If you don't want to send christmas cards, then don't! its just as nice to get an email or text or fb or face to face season's greeting, the whole "meh meh meh charity instead" bit spoils that though!
If you don't want to send any cards then don't. I wouldn't announce it either. Might tell parents or DH/DP but that's about it.
For me...I LOVE sending and receiving Christmas/Yuletide cards. And mine are not "factory line"...I hand make them.
I am a weirdo and like cards too. I have had a few emails with the donation to charity thing and I think when I get those.
I think the message sounds resentful. You are choosing to send the cards, not them and the message sounds like it's a big waste of your time and you're being forced.
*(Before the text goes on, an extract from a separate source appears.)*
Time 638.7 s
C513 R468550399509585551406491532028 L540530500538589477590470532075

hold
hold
Just don't send them then if it's that big of a deal.
Yes, the cost is becoming prohibitive.
I don't send that many - I hand deliver to family and friends if I can but the overseas ones and the distant ones have just cost me over £20 in stamps. And that's for less than 30 cards.
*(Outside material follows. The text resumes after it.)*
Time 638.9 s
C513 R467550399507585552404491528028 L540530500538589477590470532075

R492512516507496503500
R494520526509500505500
Then there is the cost of the cards themselves...I like "nice" ones so spend about £20 on the actual cards.
I don't blame people for thinking its all got too expensive.
I do like getting Xmas cards though
p.s. we spent more on our refuge gift list gift than we spent on any of your DNieces or nephews, because we couldn't afford to spend that much on both either, In fact we spent less on DSs christmas presents (all second hand) than we did on our refuge gift, but we wont be writing on their gift tag that "we didn't get you something better because we spent the rest of our gift budget on someone else who we think deserves it more"
I don't like Christmas cards. They're a waste of resources and money imo. I'd happily not send any, none, nadda. We only send to very close family anyway but I still would rather not. DH says its rude and that we have to though... <sigh>
Send an ecard? If you're really bothered about it. Most of them probably won't notice if you don't anyway.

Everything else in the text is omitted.